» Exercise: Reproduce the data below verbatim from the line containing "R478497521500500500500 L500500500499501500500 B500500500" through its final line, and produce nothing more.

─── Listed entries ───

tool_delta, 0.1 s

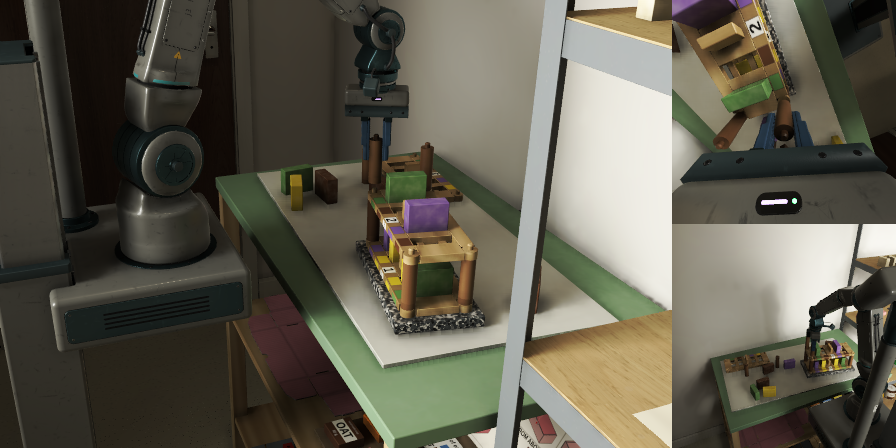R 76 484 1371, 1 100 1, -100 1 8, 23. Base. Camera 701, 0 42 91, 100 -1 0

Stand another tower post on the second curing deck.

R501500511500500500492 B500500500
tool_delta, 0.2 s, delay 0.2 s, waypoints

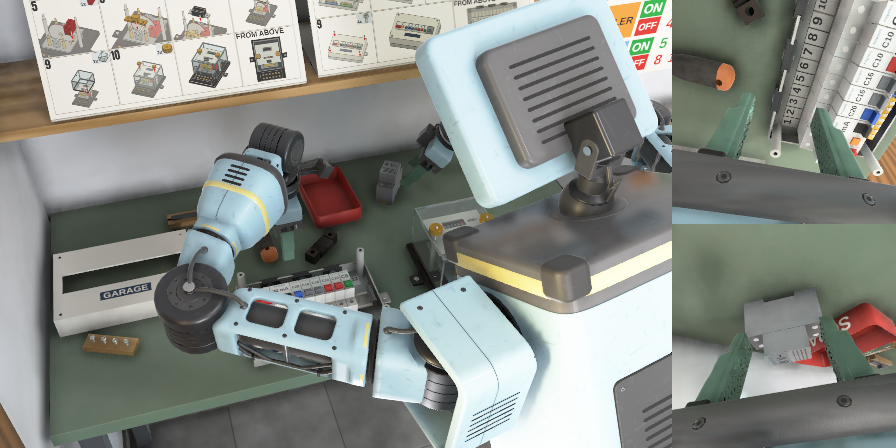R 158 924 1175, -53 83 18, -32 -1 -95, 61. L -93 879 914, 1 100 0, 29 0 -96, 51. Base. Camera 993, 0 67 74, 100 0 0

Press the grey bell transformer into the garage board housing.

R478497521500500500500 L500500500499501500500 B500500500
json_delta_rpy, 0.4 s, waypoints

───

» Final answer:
R478497521500500500500 L500500500499501500500 B500500500
json_delta_rpy, 0.4 s, waypoints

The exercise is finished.